Hearing loss (HL) is the most common birth defect in industrialized countries and the most prevalent sensorineural disorder. One of every 500 newborns has bilateral permanent sensorineural hearing loss ≥40 dBHL. Before the age of 5, the prevalence increases to 2.7 per 1000 and to 3.5 per 1000 during adolescence [1]. HL is categorized in several ways: conductive HL typically implies a defect of the outer or middle ear while sensorineural HL refers to a defect of the inner ear. The co-occurrence of both conductive and sensorineural hearing loss is referred to as a mixed hearing loss. Based on the age of onset, HL can also be described as prelingual (before speech development, sometimes referred to as congenital although not all prelingual cases are congenital) or postlingual (after speech development). It is estimated that in developed countries, genetic causes of HL can be found in at least two-thirds of prelingual cases. The remaining one-third of cases can be ascribed to environmental factors and unidentified genetic factors.

The most common environmental (non-genetic) cause of congenital hearing loss is congenital cytomegaloviral (CMV) infection. Its overall birth prevalence is 0.64%, with only about 10% of this number having symptomatic CMV. Of asymptomatic cases, 0–4.4% develops unilateral or bilateral HL before the age of 6 years. These figures generally apply to developed countries, although there is wide ethnic variation [2]. In addition, the diagnosis of congenital CMV is often difficult to make, especially in children over 3 weeks of age. As PCR-based techniques using dried bloodspot cards become widely available, reliable screening for in utero CMV exposure will be possible. Other environmental causes of hearing loss in the newborn period include bacterial infection, hyperbilirubinemia, anoxia and the use of ototoxic medications.

In most cases, inherited HL is monogenic. In 70% of neonates who fail newborn hearing screens (NBHS) and are presumed to have inherited HL, there are no other distinguishing physical findings and the HL is classified as nonsyndromic. In the remaining 30%, the HL is accompanied by other physical findings and is said to be syndromic [3]. Of the more than 400 syndromes in which HL is a recognized feature, Usher syndrome, Pendred syndrome and Jervell and Lange-Nielsen syndrome are the most frequent [4].

Monogenic hearing loss can be inherited in different ways.
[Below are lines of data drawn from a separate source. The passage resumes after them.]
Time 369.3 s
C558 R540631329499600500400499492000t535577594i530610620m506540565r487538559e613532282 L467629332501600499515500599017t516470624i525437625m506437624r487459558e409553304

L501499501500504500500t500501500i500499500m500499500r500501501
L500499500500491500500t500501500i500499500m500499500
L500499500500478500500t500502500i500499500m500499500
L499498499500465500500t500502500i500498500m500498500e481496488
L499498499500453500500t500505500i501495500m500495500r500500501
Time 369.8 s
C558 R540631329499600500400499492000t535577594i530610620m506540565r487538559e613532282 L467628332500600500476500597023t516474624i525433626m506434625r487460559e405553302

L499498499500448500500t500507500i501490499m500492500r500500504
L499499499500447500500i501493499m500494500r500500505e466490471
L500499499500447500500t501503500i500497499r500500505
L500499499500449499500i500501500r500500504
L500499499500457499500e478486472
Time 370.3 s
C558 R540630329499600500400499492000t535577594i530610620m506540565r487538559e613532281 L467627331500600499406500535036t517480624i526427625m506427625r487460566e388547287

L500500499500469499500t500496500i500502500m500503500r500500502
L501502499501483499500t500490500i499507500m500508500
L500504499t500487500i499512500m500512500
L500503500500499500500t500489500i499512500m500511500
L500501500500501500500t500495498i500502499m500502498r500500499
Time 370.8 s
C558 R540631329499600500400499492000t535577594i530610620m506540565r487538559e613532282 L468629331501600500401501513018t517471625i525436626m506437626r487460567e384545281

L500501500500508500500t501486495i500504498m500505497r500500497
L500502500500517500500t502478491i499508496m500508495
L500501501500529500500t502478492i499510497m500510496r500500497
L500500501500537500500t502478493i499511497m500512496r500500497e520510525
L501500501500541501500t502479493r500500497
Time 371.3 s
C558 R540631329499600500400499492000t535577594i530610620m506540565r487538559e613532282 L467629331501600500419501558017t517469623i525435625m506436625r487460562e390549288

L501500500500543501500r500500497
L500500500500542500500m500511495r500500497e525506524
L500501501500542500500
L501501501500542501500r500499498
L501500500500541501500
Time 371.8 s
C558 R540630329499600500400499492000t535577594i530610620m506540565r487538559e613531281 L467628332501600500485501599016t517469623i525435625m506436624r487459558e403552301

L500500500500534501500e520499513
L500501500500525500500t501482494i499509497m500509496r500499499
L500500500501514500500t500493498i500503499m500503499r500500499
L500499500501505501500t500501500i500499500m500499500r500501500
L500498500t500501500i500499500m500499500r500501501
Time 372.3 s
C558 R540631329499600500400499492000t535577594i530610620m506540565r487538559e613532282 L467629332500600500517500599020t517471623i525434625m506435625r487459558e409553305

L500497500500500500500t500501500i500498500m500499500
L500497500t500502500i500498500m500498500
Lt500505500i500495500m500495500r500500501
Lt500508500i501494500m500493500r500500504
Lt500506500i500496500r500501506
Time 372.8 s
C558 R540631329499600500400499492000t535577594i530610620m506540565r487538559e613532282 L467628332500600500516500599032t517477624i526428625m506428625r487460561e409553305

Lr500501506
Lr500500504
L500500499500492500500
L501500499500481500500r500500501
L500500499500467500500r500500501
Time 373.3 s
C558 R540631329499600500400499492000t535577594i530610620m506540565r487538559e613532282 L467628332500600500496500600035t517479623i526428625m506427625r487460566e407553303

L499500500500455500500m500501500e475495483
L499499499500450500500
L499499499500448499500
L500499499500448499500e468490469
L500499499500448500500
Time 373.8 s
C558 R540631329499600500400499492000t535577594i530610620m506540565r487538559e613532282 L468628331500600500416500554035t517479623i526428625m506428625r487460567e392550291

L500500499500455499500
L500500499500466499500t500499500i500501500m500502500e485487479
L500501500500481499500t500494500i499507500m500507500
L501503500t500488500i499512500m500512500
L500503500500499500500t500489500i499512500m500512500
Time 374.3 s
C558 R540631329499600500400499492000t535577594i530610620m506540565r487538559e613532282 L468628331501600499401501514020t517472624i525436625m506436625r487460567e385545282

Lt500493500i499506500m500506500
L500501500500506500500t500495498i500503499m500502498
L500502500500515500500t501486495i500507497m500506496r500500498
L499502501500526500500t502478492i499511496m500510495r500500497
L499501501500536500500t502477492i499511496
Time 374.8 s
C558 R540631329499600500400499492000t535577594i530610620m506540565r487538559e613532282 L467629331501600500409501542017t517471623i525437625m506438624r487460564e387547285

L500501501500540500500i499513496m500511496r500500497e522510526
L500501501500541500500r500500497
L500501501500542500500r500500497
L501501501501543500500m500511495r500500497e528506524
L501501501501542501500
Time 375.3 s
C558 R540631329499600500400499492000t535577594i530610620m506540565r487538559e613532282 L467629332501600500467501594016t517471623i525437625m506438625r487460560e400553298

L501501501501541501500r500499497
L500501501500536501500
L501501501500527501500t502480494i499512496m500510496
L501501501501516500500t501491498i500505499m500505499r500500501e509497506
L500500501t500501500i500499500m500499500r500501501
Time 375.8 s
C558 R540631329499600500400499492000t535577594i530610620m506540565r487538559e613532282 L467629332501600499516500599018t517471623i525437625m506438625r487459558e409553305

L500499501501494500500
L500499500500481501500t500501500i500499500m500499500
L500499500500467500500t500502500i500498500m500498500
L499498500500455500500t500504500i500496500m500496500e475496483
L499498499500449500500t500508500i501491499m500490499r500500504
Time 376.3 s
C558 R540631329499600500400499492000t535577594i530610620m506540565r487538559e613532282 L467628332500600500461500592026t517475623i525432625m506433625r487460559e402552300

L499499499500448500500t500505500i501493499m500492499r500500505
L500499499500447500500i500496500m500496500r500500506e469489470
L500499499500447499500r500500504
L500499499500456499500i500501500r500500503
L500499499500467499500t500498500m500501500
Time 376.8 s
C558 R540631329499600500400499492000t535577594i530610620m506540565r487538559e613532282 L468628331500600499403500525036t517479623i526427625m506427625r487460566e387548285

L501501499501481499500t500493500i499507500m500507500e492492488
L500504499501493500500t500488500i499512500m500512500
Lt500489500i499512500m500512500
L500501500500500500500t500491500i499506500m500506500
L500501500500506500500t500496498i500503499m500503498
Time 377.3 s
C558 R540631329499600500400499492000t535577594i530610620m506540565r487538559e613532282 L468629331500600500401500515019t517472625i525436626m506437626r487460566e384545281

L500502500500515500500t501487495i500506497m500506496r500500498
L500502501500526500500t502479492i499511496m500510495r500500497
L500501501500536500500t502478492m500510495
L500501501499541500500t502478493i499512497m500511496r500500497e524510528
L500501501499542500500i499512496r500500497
Autosomal recessive HL (ARNSHL) occurs in 80% of cases and is typically prelingual, while autosomal dominant HL (ADNSHL) accounts for about 20% of cases and is most often postlingual. In less than 1% of cases, the inheritance occurs through the X-chromosome or the mitochondria [5]. Monogenic hearing loss is an extremely heterogeneous trait, with over 100 mapped loci and 46 causally implicated genes (Hereditary Hearing Loss Homepage; http://webh01.ua.ac.be/hhh/). For over half of these loci, specific ‘deafness-causing’ genes have not yet been found. Their identification will provide further knowledge about the pathways involved in the hearing process and will allow for better genetic diagnostics. The ultimate goal is to provide better and/or new habilitation for hearing impaired persons.

Over the past decade, universal newborn hearing screening programs have been developed and implemented in many developed countries. The rationale for this initiative is based on the premise that early detection and intervention for children with hearing loss maximizes opportunities for language and speech development, thereby facilitating the acquisition of normal social, cognitive and motor skills. Stimulation of the auditory cortex before the age of 6 months is crucial for normal development of the auditory tracts. Screening is most often performed by automated auditory brainstem response (ABR) or otoacoustic emission (OAE) testing.